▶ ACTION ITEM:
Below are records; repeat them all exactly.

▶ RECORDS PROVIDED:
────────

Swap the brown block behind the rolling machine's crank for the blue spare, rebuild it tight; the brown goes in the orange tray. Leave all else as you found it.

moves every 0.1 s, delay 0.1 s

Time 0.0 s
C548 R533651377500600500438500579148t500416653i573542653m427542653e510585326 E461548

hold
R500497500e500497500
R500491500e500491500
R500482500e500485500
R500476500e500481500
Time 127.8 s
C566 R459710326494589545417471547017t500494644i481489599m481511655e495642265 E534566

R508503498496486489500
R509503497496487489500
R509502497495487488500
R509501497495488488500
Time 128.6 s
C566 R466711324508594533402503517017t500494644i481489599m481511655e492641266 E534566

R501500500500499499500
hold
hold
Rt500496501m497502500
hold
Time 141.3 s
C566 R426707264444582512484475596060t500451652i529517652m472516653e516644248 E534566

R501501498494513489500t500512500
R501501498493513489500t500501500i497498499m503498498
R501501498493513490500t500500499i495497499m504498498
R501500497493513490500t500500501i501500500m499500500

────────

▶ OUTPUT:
Swap the brown block behind the rolling machine's crank for the blue spare, rebuild it tight; the brown goes in the orange tray. Leave all else as you found it.

moves every 0.1 s, delay 0.1 s

Time 0.0 s
C548 R533651377500600500438500579148t500416653i573542653m427542653e510585326 E461548

hold
R500497500e500497500
R500491500e500491500
R500482500e500485500
R500476500e500481500
Time 127.8 s
C566 R459710326494589545417471547017t500494644i481489599m481511655e495642265 E534566

R508503498496486489500
R509503497496487489500
R509502497495487488500
R509501497495488488500
Time 128.6 s
C566 R466711324508594533402503517017t500494644i481489599m481511655e492641266 E534566

R501500500500499499500
hold
hold
Rt500496501m497502500
hold
Time 141.3 s
C566 R426707264444582512484475596060t500451652i529517652m472516653e516644248 E534566

R501501498494513489500t500512500
R501501498493513489500t500501500i497498499m503498498
R501501498493513490500t500500499i495497499m504498498
R501500497493513490500t500500501i501500500m499500500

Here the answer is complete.